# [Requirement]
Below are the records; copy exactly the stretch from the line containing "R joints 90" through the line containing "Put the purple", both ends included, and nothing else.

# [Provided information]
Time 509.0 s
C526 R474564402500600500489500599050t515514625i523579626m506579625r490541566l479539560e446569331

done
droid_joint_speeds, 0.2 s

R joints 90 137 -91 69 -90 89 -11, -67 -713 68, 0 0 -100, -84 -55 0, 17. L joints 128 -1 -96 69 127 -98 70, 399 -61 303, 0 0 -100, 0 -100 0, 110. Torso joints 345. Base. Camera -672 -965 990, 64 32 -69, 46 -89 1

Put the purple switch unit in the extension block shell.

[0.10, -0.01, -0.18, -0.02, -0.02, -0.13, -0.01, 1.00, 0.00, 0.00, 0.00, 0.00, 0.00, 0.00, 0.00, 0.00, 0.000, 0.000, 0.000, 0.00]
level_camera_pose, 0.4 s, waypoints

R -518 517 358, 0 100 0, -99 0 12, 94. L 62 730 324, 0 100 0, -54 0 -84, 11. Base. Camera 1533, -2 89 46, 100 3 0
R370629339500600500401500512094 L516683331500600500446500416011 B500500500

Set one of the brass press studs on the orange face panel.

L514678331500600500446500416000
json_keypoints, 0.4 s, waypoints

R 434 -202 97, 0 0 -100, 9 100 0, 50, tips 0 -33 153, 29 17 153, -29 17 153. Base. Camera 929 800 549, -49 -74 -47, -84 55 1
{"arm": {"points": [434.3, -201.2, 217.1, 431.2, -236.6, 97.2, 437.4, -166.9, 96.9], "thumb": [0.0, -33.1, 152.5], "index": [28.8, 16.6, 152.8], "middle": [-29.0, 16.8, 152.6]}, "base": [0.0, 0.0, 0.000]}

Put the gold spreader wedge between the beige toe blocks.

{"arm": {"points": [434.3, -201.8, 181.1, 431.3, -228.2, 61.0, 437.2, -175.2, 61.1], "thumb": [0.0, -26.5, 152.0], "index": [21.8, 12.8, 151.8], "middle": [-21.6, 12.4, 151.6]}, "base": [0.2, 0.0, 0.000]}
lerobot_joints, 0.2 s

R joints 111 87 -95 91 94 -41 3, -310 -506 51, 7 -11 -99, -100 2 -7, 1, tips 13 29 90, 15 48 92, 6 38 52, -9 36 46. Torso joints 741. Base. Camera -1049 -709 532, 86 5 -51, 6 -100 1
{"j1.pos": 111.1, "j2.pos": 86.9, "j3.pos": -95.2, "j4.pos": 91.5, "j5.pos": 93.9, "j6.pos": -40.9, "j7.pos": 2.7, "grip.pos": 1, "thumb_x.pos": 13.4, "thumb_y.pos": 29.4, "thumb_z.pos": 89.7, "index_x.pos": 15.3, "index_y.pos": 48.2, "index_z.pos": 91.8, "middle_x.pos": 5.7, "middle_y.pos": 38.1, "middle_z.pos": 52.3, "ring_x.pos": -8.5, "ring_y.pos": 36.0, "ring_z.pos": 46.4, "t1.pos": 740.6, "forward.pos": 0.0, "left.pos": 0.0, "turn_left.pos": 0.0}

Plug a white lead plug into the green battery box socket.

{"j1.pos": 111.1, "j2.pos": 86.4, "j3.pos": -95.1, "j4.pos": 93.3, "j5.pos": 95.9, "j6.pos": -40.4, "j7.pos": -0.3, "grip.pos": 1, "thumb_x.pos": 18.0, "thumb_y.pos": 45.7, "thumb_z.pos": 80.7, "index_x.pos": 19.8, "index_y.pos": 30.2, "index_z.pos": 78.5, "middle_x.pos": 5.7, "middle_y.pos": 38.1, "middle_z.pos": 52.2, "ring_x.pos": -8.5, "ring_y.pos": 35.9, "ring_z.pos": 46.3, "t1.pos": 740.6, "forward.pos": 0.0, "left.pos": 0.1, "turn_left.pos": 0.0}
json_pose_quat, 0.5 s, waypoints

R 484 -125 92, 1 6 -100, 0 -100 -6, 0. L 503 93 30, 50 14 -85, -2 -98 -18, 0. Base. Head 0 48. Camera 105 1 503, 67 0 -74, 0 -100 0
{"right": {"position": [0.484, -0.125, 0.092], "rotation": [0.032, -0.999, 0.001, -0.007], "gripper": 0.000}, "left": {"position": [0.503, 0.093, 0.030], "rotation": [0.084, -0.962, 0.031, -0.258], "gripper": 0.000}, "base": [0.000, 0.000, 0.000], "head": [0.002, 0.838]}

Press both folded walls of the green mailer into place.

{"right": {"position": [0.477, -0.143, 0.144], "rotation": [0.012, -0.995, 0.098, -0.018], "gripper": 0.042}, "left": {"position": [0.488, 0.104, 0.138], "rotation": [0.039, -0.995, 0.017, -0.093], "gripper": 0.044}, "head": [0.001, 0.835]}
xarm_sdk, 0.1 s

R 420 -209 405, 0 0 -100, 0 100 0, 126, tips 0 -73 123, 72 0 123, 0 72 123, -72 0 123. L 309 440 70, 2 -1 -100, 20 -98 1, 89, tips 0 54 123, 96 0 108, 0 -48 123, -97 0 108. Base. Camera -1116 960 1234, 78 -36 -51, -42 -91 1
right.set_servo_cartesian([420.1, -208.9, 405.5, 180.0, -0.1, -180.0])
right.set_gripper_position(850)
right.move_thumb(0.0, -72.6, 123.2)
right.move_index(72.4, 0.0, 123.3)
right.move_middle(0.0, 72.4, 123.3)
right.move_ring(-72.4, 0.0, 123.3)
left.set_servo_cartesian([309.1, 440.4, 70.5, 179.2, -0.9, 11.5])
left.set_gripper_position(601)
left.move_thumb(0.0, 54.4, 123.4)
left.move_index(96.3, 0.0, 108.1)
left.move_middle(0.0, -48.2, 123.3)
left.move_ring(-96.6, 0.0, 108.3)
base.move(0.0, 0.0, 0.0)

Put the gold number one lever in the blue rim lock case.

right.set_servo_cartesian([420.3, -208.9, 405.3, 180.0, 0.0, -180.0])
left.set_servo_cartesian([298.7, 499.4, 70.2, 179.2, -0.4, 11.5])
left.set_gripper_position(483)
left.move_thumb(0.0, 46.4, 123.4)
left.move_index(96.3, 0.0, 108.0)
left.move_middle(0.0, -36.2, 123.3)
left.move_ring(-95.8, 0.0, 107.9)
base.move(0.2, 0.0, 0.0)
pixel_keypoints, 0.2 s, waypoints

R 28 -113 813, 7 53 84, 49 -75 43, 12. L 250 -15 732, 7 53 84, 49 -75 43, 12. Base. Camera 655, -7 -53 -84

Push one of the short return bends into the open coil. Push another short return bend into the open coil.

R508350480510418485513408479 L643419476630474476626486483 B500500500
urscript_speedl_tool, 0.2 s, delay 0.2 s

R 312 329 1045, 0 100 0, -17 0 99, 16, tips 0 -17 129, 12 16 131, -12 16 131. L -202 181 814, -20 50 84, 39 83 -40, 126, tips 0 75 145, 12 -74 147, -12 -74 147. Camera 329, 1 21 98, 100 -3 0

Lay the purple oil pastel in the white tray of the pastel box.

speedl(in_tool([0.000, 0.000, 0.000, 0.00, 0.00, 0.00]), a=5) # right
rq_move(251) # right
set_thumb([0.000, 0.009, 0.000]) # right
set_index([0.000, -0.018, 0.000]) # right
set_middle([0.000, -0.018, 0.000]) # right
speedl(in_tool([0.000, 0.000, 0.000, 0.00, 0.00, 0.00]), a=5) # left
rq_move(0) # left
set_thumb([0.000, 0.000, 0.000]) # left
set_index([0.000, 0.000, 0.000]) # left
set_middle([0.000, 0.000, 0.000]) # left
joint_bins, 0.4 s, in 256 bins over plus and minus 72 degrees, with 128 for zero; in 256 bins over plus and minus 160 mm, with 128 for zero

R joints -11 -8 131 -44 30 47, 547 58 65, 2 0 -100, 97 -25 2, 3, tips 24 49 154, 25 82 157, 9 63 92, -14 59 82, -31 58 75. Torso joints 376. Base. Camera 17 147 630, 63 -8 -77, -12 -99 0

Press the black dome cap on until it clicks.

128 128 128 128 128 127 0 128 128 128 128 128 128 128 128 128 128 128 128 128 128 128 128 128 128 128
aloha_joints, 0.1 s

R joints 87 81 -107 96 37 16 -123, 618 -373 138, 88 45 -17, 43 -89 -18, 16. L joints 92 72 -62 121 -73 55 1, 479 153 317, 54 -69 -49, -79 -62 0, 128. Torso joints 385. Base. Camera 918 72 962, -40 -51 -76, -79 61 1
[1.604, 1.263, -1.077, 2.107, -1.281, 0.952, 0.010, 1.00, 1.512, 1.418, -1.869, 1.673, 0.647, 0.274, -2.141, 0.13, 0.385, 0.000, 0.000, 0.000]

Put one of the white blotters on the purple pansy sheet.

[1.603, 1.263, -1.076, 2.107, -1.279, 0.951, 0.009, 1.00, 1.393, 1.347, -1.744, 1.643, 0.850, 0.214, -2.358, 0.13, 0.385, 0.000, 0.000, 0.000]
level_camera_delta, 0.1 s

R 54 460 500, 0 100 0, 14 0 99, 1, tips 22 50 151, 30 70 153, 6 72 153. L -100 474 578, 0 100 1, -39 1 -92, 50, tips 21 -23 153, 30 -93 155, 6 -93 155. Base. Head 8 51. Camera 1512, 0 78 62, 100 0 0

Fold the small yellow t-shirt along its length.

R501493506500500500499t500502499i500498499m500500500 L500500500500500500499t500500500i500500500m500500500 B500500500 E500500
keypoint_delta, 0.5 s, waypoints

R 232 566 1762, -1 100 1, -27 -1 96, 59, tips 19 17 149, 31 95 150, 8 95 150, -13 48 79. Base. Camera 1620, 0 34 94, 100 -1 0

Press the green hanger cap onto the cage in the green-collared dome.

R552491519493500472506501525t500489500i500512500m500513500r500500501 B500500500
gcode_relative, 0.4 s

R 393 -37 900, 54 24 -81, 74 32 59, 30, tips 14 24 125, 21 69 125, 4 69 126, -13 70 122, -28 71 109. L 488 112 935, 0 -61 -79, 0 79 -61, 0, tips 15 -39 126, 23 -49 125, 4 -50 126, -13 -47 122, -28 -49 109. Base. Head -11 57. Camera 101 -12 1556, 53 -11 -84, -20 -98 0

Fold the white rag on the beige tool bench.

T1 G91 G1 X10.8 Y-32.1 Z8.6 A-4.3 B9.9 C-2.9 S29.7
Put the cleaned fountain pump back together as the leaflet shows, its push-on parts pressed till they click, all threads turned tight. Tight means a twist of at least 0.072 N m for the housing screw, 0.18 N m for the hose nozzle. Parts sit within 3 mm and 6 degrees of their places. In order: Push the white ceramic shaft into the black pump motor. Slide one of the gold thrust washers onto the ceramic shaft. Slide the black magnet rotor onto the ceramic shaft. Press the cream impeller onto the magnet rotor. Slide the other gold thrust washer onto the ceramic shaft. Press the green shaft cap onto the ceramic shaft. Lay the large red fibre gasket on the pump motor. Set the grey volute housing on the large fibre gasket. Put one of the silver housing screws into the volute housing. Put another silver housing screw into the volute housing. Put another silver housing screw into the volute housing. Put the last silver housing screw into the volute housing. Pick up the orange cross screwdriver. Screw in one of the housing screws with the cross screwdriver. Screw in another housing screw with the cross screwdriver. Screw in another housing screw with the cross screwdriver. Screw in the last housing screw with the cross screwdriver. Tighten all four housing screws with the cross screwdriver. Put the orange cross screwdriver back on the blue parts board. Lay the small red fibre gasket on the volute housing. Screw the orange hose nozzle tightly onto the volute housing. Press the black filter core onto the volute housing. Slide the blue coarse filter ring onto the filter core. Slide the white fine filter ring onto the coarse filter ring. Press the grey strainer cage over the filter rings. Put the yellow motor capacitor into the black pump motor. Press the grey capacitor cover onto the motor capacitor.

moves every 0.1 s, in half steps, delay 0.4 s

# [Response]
R joints 90 137 -91 69 -90 89 -11, -67 -713 68, 0 0 -100, -84 -55 0, 17. L joints 128 -1 -96 69 127 -98 70, 399 -61 303, 0 0 -100, 0 -100 0, 110. Torso joints 345. Base. Camera -672 -965 990, 64 32 -69, 46 -89 1

Put the purple switch unit in the extension block shell.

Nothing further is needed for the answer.